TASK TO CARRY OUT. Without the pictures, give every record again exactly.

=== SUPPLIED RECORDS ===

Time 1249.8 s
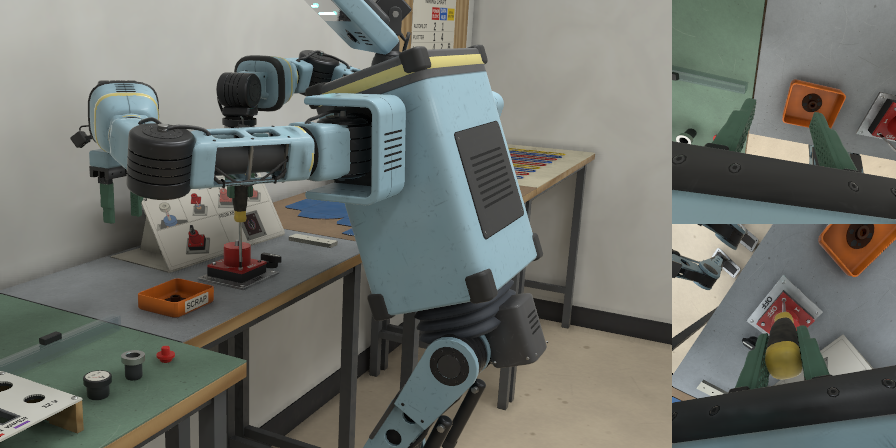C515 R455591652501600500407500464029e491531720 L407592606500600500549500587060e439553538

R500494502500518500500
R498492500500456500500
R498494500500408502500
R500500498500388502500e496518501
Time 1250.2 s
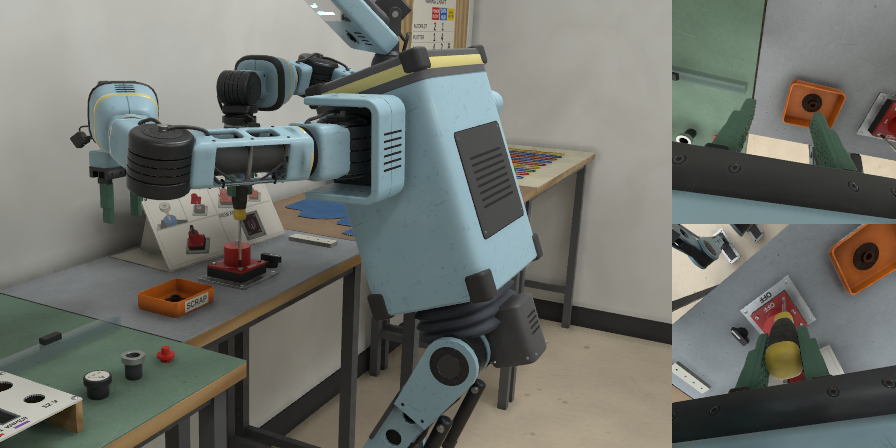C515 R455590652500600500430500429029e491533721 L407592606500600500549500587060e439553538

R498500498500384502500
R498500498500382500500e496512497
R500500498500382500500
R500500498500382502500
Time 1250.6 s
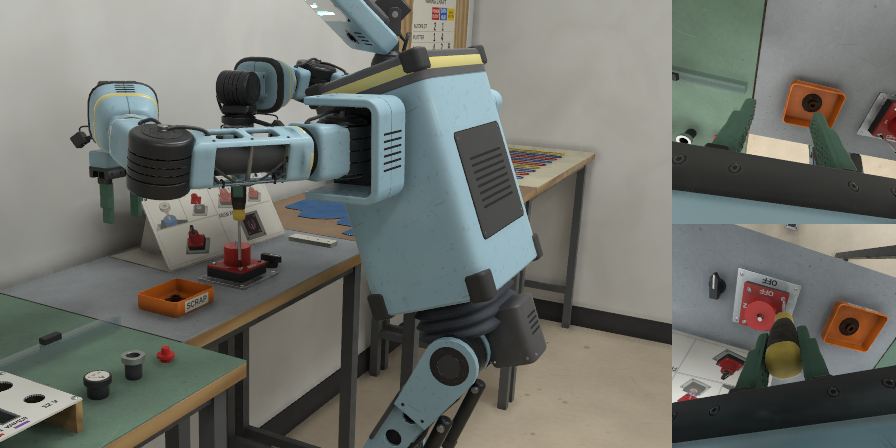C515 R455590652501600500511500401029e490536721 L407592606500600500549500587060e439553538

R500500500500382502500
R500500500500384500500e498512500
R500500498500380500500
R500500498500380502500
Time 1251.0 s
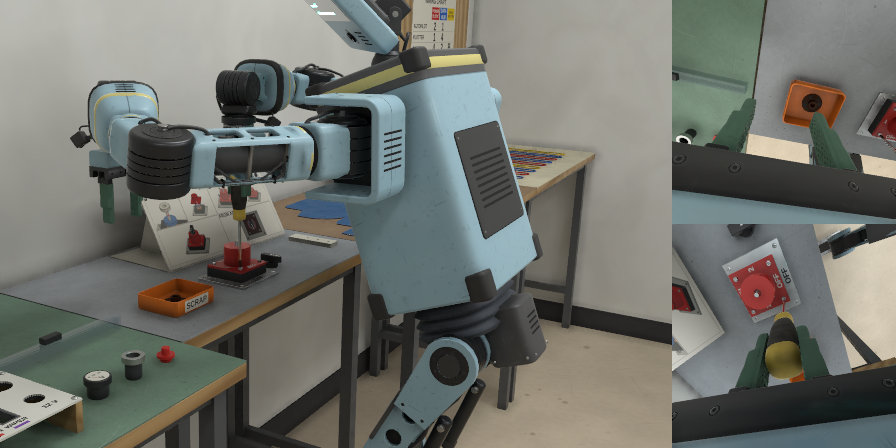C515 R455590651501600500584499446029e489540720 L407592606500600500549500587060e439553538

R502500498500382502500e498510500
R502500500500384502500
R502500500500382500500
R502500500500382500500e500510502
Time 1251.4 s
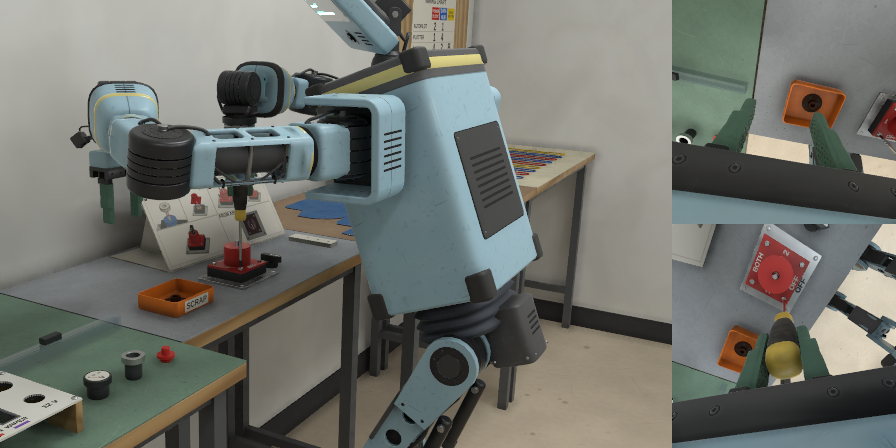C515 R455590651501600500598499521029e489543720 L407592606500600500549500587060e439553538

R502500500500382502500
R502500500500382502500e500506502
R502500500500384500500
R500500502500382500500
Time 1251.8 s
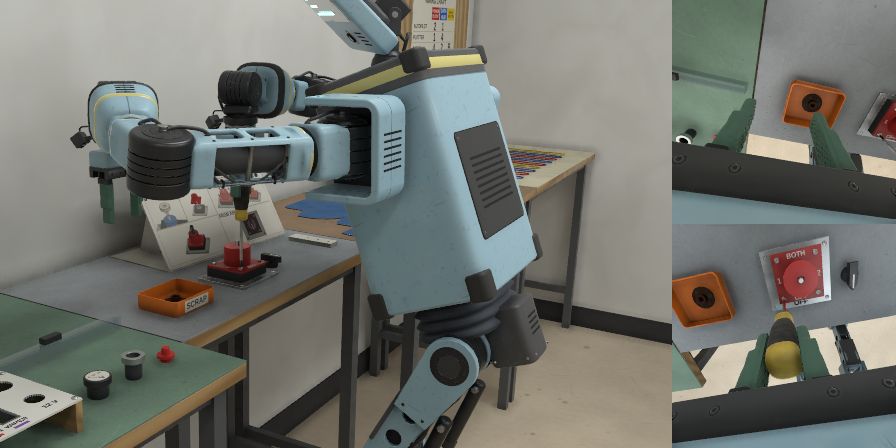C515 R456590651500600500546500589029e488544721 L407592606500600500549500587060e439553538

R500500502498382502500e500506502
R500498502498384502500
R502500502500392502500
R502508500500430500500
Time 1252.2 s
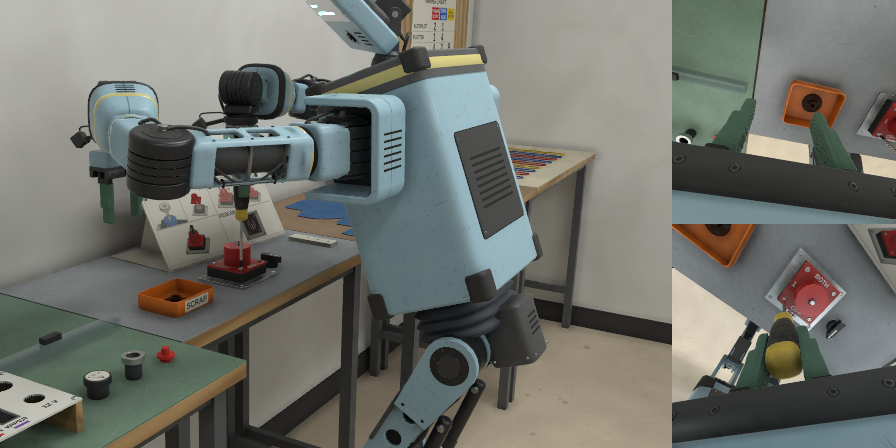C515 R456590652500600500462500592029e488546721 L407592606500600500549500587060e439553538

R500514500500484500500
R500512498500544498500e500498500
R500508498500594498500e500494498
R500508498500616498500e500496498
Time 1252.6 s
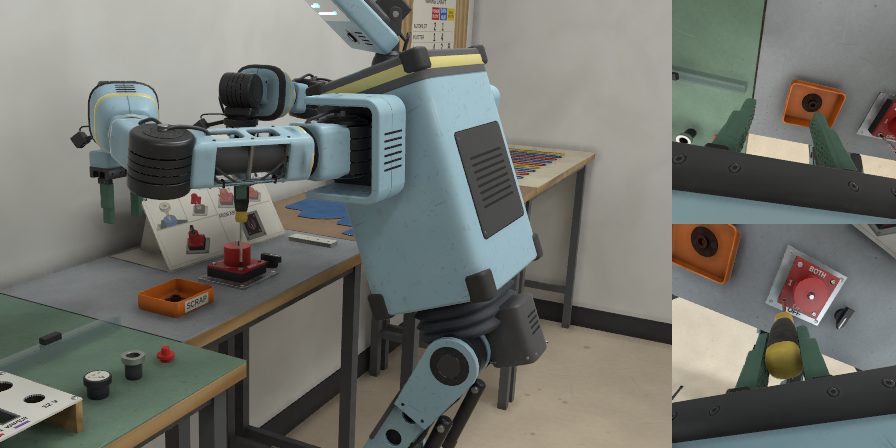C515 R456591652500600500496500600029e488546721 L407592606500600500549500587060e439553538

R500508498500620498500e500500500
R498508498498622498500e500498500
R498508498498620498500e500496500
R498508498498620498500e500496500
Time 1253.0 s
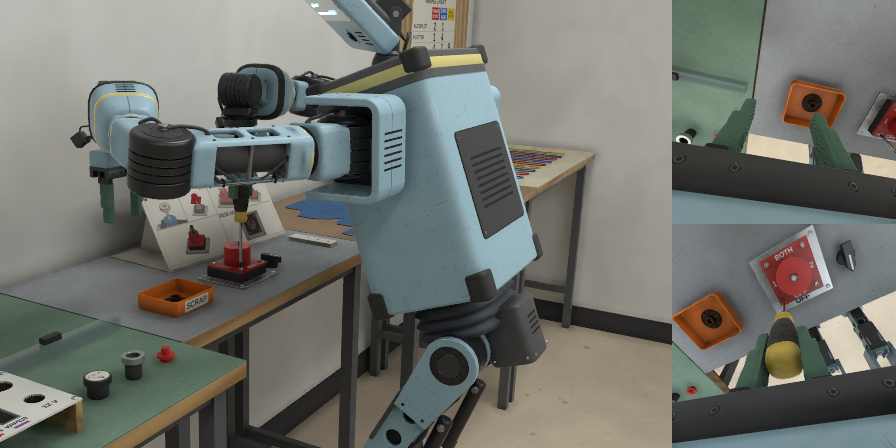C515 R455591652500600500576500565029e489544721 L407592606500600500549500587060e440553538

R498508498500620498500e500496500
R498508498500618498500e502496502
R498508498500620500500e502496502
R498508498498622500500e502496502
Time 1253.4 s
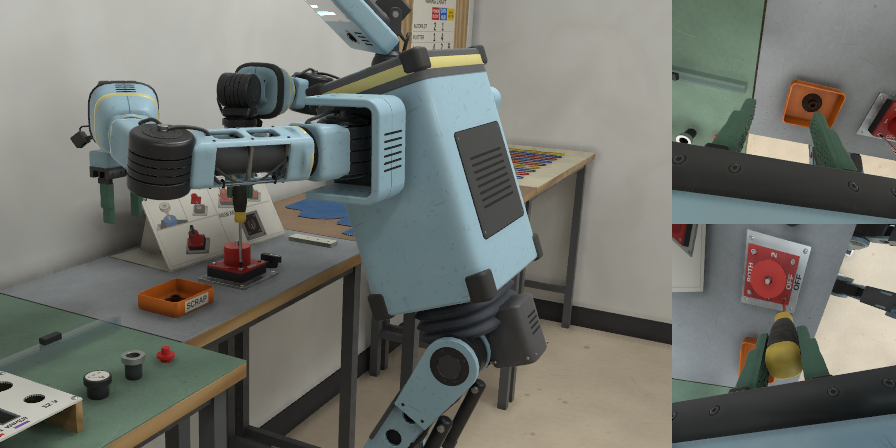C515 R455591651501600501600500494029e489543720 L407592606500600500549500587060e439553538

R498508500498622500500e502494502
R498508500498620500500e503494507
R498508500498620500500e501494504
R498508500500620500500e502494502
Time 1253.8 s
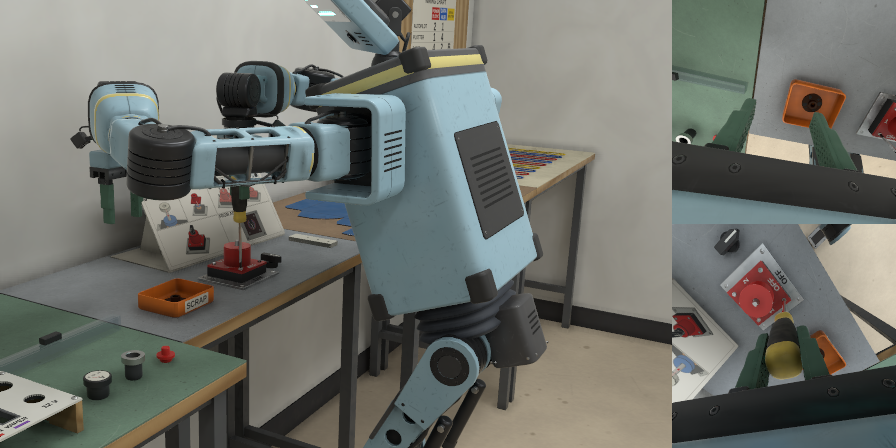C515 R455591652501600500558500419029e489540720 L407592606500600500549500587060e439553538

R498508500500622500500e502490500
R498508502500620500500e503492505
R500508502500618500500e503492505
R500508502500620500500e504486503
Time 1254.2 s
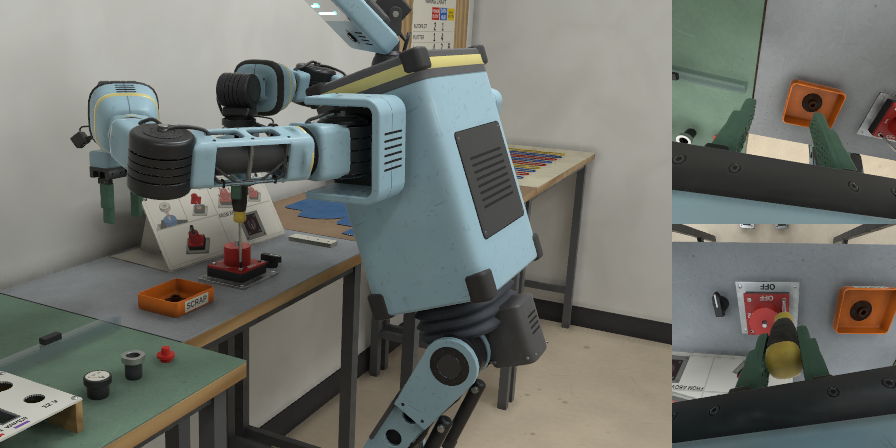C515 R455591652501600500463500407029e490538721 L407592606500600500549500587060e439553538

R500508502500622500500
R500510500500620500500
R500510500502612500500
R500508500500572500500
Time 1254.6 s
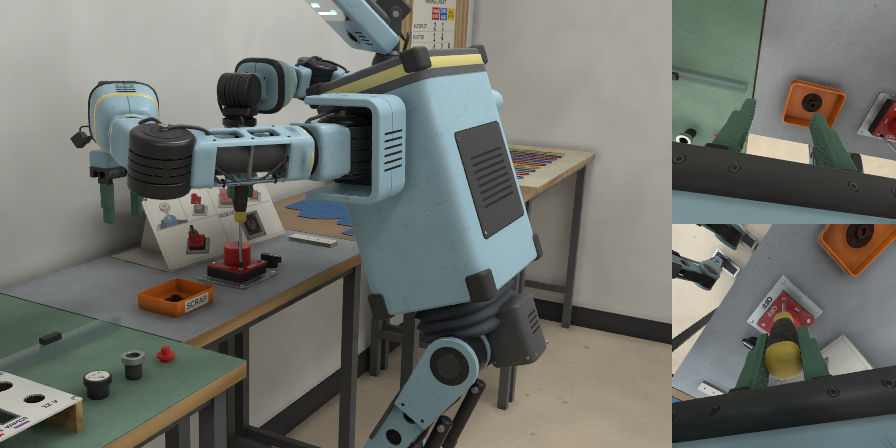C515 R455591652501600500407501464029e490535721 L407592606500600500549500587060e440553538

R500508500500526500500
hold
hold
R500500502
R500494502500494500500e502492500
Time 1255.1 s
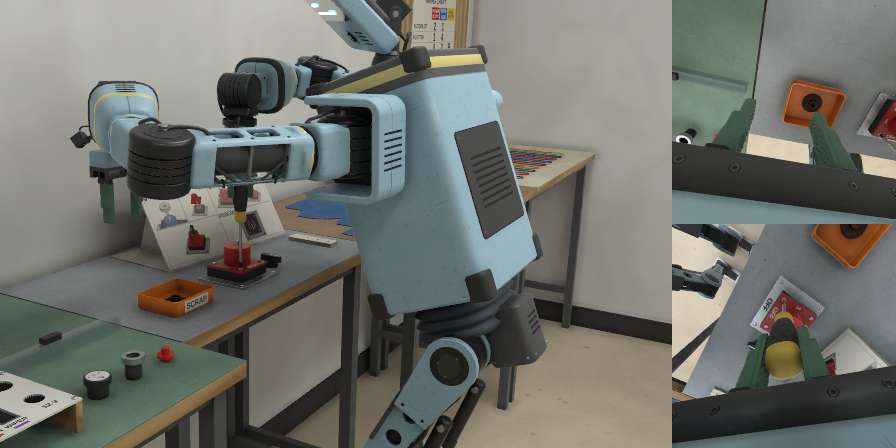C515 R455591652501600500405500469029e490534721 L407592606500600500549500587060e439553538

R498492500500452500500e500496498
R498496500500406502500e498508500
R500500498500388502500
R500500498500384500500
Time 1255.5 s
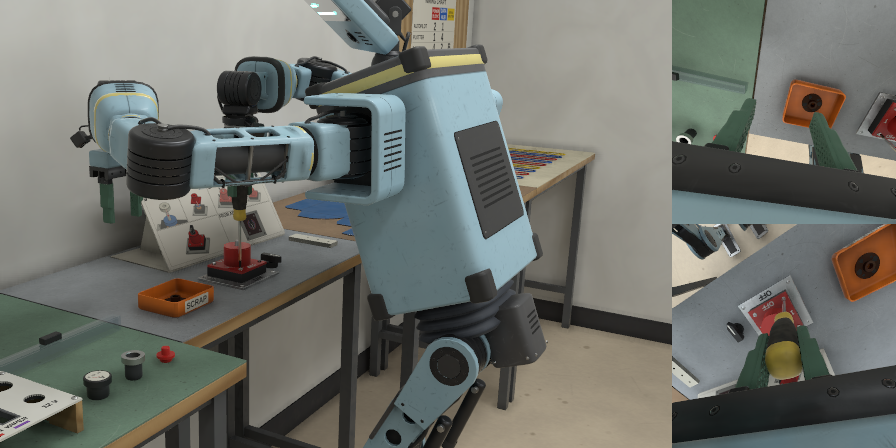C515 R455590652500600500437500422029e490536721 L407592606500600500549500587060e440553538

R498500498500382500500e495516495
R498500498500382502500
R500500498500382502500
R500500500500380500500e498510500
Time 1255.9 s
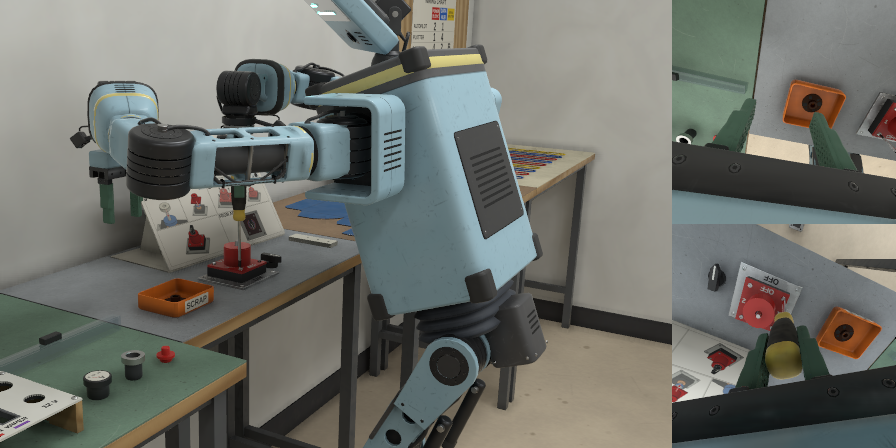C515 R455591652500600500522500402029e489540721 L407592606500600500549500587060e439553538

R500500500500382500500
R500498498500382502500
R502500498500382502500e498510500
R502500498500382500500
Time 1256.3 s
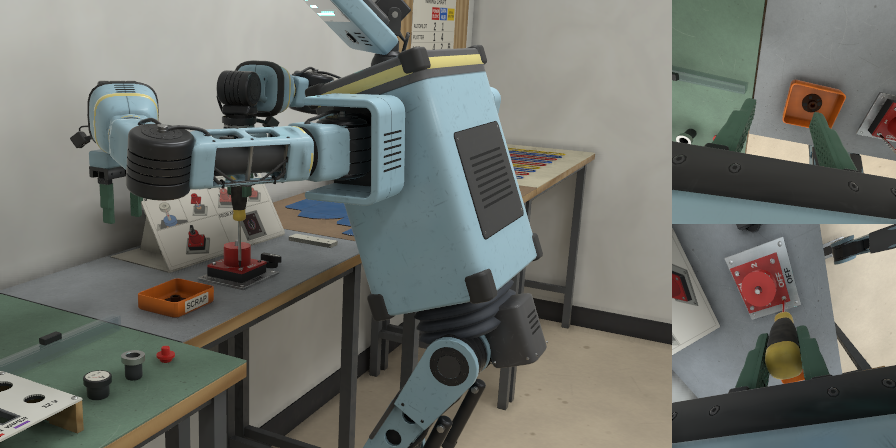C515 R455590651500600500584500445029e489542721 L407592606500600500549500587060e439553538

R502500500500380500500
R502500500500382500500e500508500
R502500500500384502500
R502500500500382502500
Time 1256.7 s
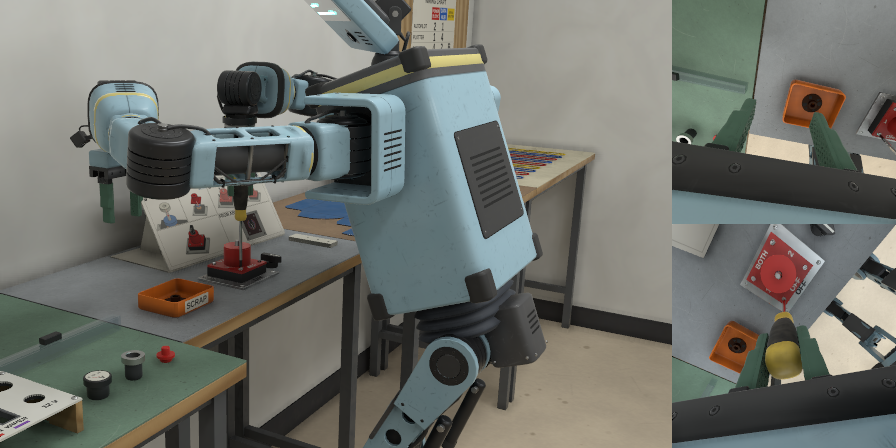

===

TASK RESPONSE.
Time 1249.8 s
C515 R455591652501600500407500464029e491531720 L407592606500600500549500587060e439553538

R500494502500518500500
R498492500500456500500
R498494500500408502500
R500500498500388502500e496518501
Time 1250.2 s
C515 R455590652500600500430500429029e491533721 L407592606500600500549500587060e439553538

R498500498500384502500
R498500498500382500500e496512497
R500500498500382500500
R500500498500382502500
Time 1250.6 s
C515 R455590652501600500511500401029e490536721 L407592606500600500549500587060e439553538

R500500500500382502500
R500500500500384500500e498512500
R500500498500380500500
R500500498500380502500
Time 1251.0 s
C515 R455590651501600500584499446029e489540720 L407592606500600500549500587060e439553538

R502500498500382502500e498510500
R502500500500384502500
R502500500500382500500
R502500500500382500500e500510502
Time 1251.4 s
C515 R455590651501600500598499521029e489543720 L407592606500600500549500587060e439553538

R502500500500382502500
R502500500500382502500e500506502
R502500500500384500500
R500500502500382500500
Time 1251.8 s
C515 R456590651500600500546500589029e488544721 L407592606500600500549500587060e439553538

R500500502498382502500e500506502
R500498502498384502500
R502500502500392502500
R502508500500430500500
Time 1252.2 s
C515 R456590652500600500462500592029e488546721 L407592606500600500549500587060e439553538

R500514500500484500500
R500512498500544498500e500498500
R500508498500594498500e500494498
R500508498500616498500e500496498
Time 1252.6 s
C515 R456591652500600500496500600029e488546721 L407592606500600500549500587060e439553538

R500508498500620498500e500500500
R498508498498622498500e500498500
R498508498498620498500e500496500
R498508498498620498500e500496500
Time 1253.0 s
C515 R455591652500600500576500565029e489544721 L407592606500600500549500587060e440553538

R498508498500620498500e500496500
R498508498500618498500e502496502
R498508498500620500500e502496502
R498508498498622500500e502496502
Time 1253.4 s
C515 R455591651501600501600500494029e489543720 L407592606500600500549500587060e439553538

R498508500498622500500e502494502
R498508500498620500500e503494507
R498508500498620500500e501494504
R498508500500620500500e502494502
Time 1253.8 s
C515 R455591652501600500558500419029e489540720 L407592606500600500549500587060e439553538

R498508500500622500500e502490500
R498508502500620500500e503492505
R500508502500618500500e503492505
R500508502500620500500e504486503
Time 1254.2 s
C515 R455591652501600500463500407029e490538721 L407592606500600500549500587060e439553538

R500508502500622500500
R500510500500620500500
R500510500502612500500
R500508500500572500500
Time 1254.6 s
C515 R455591652501600500407501464029e490535721 L407592606500600500549500587060e440553538

R500508500500526500500
hold
hold
R500500502
R500494502500494500500e502492500
Time 1255.1 s
C515 R455591652501600500405500469029e490534721 L407592606500600500549500587060e439553538

R498492500500452500500e500496498
R498496500500406502500e498508500
R500500498500388502500
R500500498500384500500
Time 1255.5 s
C515 R455590652500600500437500422029e490536721 L407592606500600500549500587060e440553538

R498500498500382500500e495516495
R498500498500382502500
R500500498500382502500
R500500500500380500500e498510500
Time 1255.9 s
C515 R455591652500600500522500402029e489540721 L407592606500600500549500587060e439553538

R500500500500382500500
R500498498500382502500
R502500498500382502500e498510500
R502500498500382500500
Time 1256.3 s
C515 R455590651500600500584500445029e489542721 L407592606500600500549500587060e439553538

R502500500500380500500
R502500500500382500500e500508500
R502500500500384502500
R502500500500382502500
Time 1256.7 s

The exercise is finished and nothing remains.